Lanny had hated hospitals since the time he was a kid.
He really hated institutions of all variety.
He hated school. In school they take you away from the finer things in life. Like fishing; or hunting, or damned-sure just about anything besides being in school.
School was a place they educated you. And a hospital...well hell, it was just a place for the lame, sick and dying.
Living, for Lanny, was being anywhere besides cooped up inside four walls.
When he was about five years old, his family took him to Johnson City to visit his sick uncle at the Veteran's Hospital. He could still, all these years later, close his eyes and see the puke green tile on the walls, smell the sickening sweet smell of the alcohol on the ward, and just picture in his eyes the chicken wire windows and the ominous shadows they cast on that dirty tile floor.
His stomach still twisted in knots at the memory of his Fahter's voice "I wouldn't bring my dog here to die, much less my brother".
Lanny hated these damned institutions. They stunk of the government. Of fat men in straw hats with cuds of tobacco in their fat, filthy cheeks peppered pink with engorged blood vessels and three-day stubble.
"We're from the government, Mrs.
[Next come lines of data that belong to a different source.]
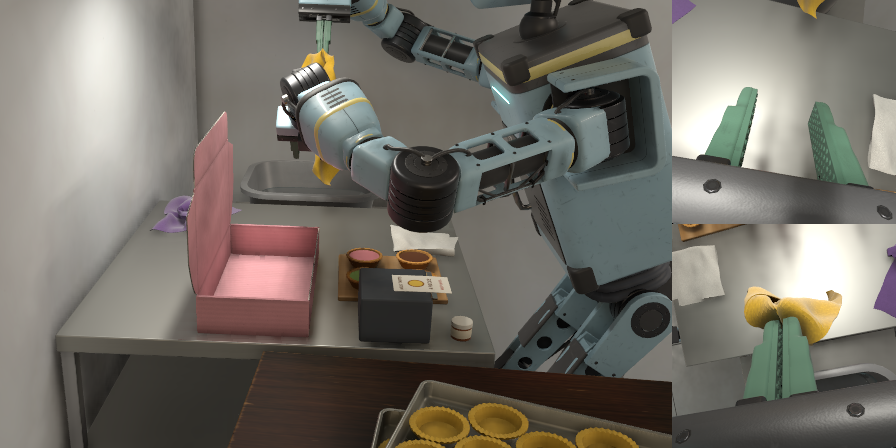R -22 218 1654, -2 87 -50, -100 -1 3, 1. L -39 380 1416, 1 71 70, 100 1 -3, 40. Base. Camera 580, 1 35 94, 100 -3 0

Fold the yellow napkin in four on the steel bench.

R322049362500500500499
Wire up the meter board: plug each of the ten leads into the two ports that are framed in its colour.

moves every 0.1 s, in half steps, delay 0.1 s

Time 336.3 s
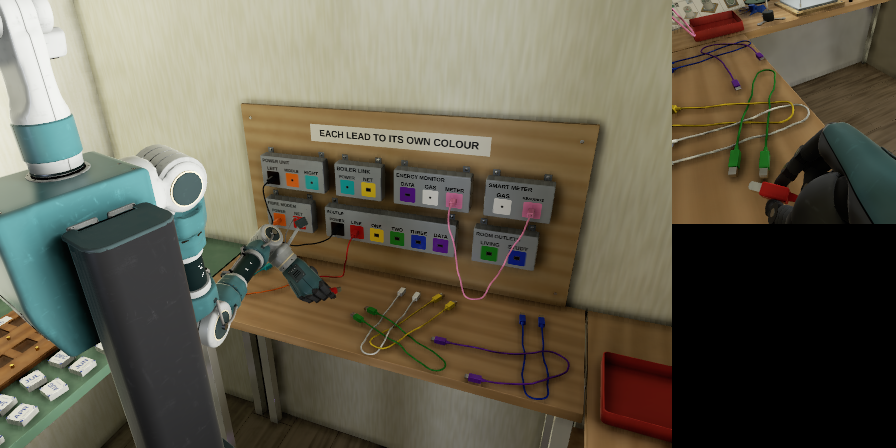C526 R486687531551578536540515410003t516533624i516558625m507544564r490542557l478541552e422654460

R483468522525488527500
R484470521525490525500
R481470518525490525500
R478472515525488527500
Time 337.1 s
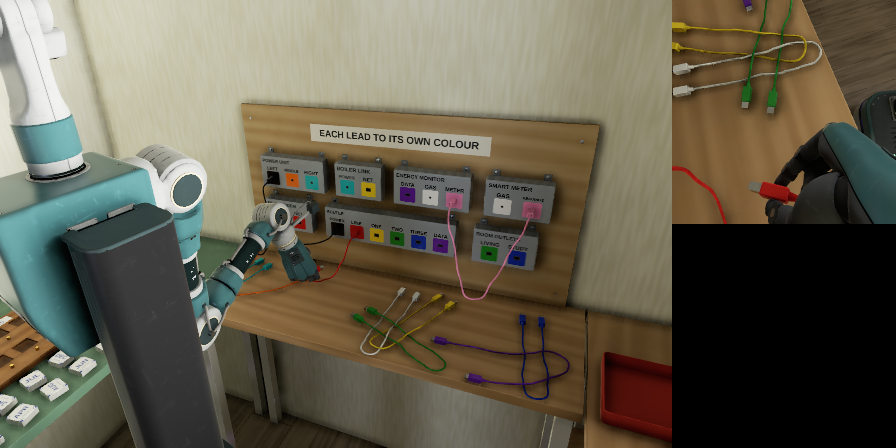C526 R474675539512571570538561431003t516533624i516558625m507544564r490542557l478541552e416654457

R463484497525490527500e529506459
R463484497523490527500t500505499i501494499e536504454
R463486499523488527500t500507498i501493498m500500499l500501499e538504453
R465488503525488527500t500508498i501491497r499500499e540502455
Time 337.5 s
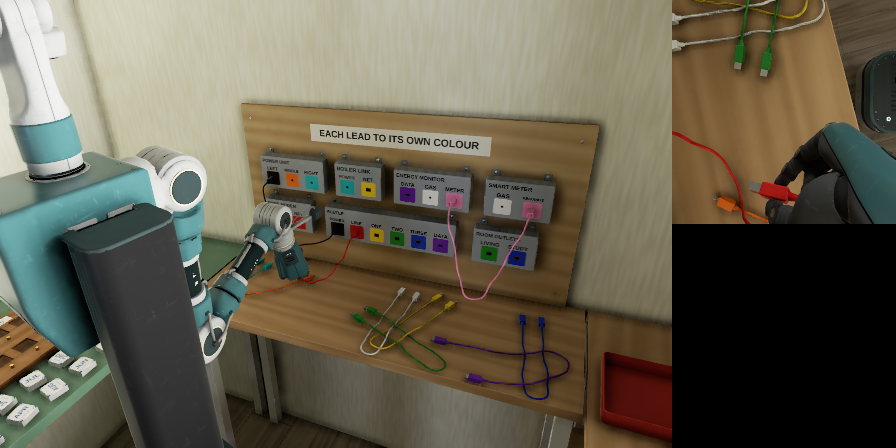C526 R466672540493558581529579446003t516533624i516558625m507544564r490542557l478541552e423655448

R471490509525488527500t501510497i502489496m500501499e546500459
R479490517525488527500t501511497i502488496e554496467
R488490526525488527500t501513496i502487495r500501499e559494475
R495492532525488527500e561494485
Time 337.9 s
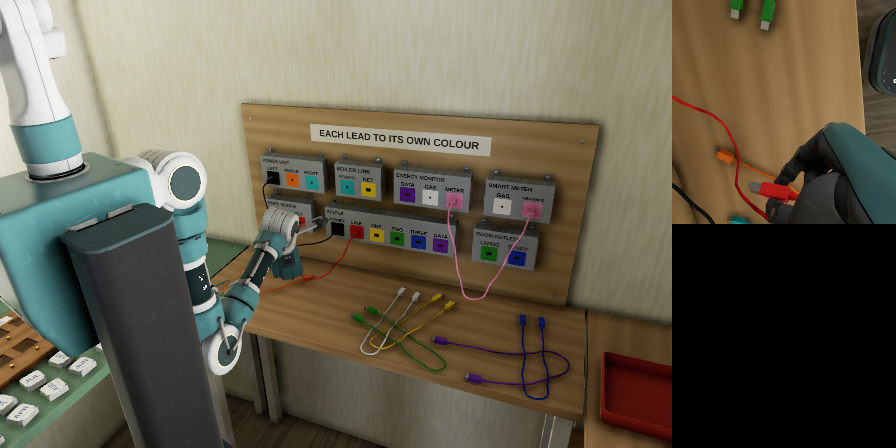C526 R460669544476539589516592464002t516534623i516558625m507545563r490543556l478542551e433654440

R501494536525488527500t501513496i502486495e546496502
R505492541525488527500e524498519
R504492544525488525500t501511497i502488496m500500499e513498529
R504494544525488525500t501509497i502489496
Davis, and we are here to help you".
His family had always lived by the code "ain't no kinda help for them, can't help themselves".
No kinda help's right.
And here he found himself again, trapped by four walls and that sickening sweet smell.
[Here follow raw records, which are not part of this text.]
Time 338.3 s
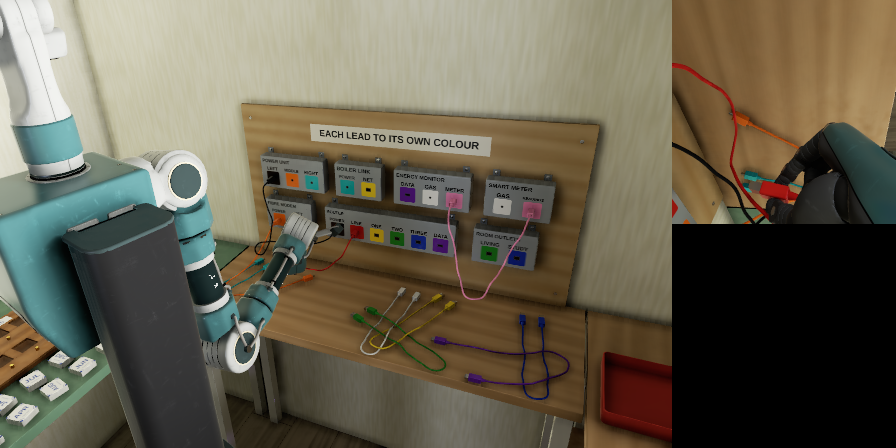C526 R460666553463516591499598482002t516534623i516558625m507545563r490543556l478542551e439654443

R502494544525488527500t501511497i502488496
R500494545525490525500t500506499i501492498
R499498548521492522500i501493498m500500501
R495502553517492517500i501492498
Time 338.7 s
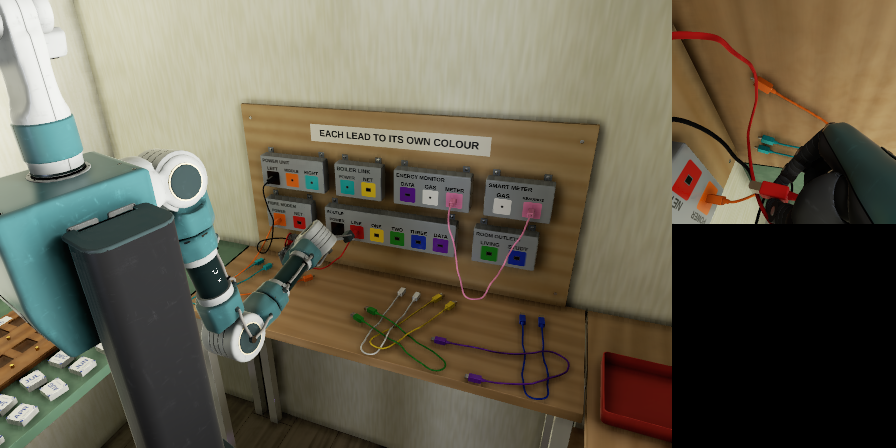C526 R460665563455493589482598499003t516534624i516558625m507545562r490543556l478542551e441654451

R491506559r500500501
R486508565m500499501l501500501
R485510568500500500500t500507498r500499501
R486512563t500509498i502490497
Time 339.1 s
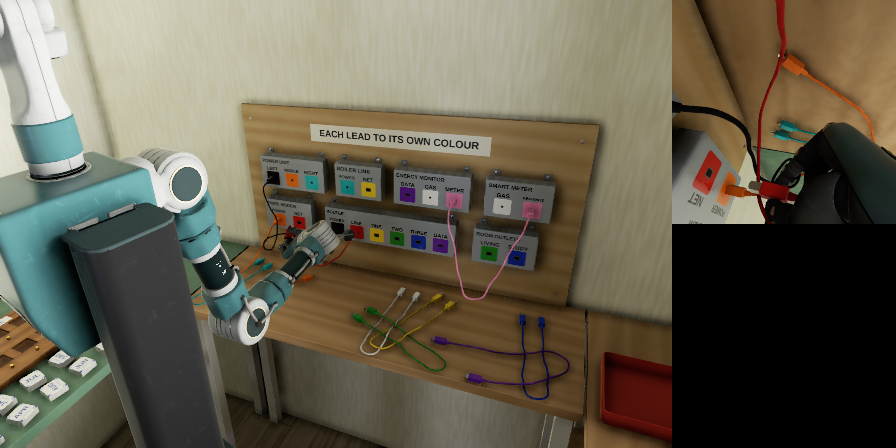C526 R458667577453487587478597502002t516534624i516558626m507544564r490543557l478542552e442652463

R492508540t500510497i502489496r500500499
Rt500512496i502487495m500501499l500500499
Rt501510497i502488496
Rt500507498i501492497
It tore him up inside to watch his best friend, tubes down his throat, stickin' out of his spine and and even shoved up his privates.
Institution ain't no kinda place to be, for a free man. No kinda place.
"Tomorrow, I take the kayak down Tellico Plains way, out past Toqua and Razor to the mouth of the fingers. Tomorrow, I catch fish. Tomorrow. Tomorrow I'll be free."
And with that Lanny took his friend's listless hand and drifted off to dream of a heaven that would never be defined by the walls of a cold and Godless institution where men seem to just die a little more each and every day.